Vice Chairperson of the Central Committee of the China Democratic National Construction Association
- In office 1992–2002

Personal details
- Born: November 1926 Jiang'an County, Sichuan, China
- Died: March 8, 2025 (aged 98)
- Party: China Democratic National Construction Association
- Alma mater: National Guanghua University; Chongqing Social University

= Feng Kexu =

Chinese politician (1926–2025)

Feng Kexu (冯克煦; November 1926 – March 8, 2025) was a senior leader of the China Democratic National Construction Association (CDNCA). A native of Jiang'an County, Sichuan, Feng served as Vice Chairperson of the 6th and 7th Central Committees of the CDNCA and later as Honorary Vice Chairperson of its 8th Central Committee.

== Biography ==
Feng Kexu was born in November 1926 in Jiang'an County, Sichuan. He pursued higher education at National Guanghua University in Chengdu and later at Chongqing Social University, where he developed a strong interest in social affairs and democratic movements.
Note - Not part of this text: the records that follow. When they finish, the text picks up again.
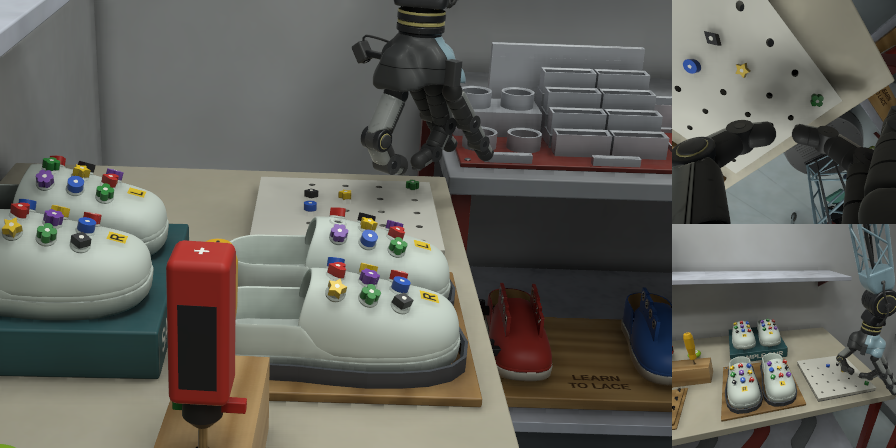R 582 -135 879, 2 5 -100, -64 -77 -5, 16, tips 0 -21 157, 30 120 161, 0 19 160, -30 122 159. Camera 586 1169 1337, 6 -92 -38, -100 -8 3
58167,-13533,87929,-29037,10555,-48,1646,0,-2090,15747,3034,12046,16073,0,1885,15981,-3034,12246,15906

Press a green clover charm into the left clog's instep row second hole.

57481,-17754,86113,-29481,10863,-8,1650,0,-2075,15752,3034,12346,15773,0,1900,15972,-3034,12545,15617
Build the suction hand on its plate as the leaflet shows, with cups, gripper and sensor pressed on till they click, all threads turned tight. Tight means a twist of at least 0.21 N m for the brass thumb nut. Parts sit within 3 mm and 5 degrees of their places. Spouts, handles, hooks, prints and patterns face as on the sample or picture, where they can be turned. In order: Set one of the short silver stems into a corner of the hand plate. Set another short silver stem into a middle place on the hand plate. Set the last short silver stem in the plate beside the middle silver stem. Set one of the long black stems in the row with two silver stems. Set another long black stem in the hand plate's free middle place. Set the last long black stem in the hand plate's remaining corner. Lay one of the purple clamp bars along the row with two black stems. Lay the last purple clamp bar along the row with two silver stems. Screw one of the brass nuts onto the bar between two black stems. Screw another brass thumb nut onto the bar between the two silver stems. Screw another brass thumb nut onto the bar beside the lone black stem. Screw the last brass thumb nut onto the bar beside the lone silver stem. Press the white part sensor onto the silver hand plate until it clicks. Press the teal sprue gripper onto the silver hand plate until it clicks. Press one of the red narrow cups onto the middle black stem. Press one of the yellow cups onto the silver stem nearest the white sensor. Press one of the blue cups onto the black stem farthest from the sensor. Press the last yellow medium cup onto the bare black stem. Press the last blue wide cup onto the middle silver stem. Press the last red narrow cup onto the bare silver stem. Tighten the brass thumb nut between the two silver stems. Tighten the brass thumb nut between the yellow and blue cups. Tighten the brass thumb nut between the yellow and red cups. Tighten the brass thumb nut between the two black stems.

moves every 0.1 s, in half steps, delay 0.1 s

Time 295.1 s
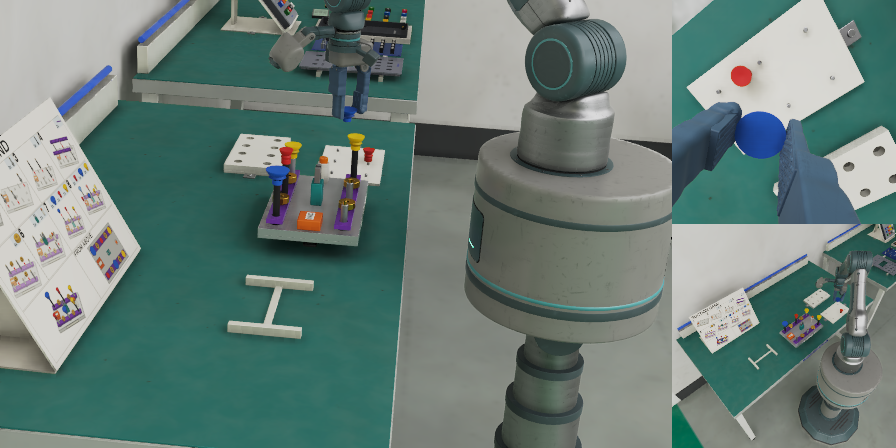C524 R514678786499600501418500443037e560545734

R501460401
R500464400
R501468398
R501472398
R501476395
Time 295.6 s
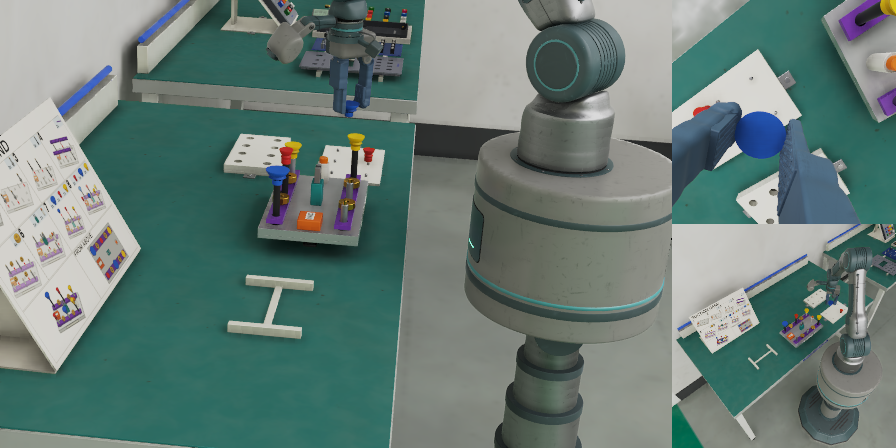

Between 1945 and 1949, Feng worked in Chongqing as a journalist and editor for the Guomin Gongbao and subsequently served as director of the advertising department of the Minzhu Daily. During this period, in January 1946, he joined the Chinese Youth Democratic Association led by the Chinese Communist Party's Southern Bureau, marking the beginning of his lifelong engagement in patriotic democratic activities.

After the founding of the People's Republic of China, Feng held a series of administrative and organizational posts. From 1950 to 1956, he worked as a section chief in the Chongqing Federation of Industry and Commerce and served as secretary of the Sichuan Provincial Committee of the CDNCA. From 1956 to 1992, he successively served as secretary of the CDNCA Central Committee, deputy director of its General Office, deputy secretary-general (concurrently heading the Economic Advisory Services Department), acting secretary-general, and eventually secretary-general and deputy director of its Executive Bureau.

From 1992 to 2002, Feng Kexu was Vice Chairperson of the Central Committee of the CDNCA. He later served as Honorary Vice Chairperson from 2002 to 2007. He was widely respected within the association as an experienced organizer and a representative figure of the older generation of its leadership.

Feng Kexu died of illness in Beijing on March 8, 2025, at the age of 99.

== Family ==
Feng Kexu’s elder brother, Feng Kexi (1922–2004), was also a prominent patriotic democratic figure. Feng Kexi served as Honorary Vice Chairperson of the Central Committee of the China Democratic League and held several senior positions in Chongqing, including Vice Chairperson of the Standing Committee of the Chongqing Municipal People’s Congress.